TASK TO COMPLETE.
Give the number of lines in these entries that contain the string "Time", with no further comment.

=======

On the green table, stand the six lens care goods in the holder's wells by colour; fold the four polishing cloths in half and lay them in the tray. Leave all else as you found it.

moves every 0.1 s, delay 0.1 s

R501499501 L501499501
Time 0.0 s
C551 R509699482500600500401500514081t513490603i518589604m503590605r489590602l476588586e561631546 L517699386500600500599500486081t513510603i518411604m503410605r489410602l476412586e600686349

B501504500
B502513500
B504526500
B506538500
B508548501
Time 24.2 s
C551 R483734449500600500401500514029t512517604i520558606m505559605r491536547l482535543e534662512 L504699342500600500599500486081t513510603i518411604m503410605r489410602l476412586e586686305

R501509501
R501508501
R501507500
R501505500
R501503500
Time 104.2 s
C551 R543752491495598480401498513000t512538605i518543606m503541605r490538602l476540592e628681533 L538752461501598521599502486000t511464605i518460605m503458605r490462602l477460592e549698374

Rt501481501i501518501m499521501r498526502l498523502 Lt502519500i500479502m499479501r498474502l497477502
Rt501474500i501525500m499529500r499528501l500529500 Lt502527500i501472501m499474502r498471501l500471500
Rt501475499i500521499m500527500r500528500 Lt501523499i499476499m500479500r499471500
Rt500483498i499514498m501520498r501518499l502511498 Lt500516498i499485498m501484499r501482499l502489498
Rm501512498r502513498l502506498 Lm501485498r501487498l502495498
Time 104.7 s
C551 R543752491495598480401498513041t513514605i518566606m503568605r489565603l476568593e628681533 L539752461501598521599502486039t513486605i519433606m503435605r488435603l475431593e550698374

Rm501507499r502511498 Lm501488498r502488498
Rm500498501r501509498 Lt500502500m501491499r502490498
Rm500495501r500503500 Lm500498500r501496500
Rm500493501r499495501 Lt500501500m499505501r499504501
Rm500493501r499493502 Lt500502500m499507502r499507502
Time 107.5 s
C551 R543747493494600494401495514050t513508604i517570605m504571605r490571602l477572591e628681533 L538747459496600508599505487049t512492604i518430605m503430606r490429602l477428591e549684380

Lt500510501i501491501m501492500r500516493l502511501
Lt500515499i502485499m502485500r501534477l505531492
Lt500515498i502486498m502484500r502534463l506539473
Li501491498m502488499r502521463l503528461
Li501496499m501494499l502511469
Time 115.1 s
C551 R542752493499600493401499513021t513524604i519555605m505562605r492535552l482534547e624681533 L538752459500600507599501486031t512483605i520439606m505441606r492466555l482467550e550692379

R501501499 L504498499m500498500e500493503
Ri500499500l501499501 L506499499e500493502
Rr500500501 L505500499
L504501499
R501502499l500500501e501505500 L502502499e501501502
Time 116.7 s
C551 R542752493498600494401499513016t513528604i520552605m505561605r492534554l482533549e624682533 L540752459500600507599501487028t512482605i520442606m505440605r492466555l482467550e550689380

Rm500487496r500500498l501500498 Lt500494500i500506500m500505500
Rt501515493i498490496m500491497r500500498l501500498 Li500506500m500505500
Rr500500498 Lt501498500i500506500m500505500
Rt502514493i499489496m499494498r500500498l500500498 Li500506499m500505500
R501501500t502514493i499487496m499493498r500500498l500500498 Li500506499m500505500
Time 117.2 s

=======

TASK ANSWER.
8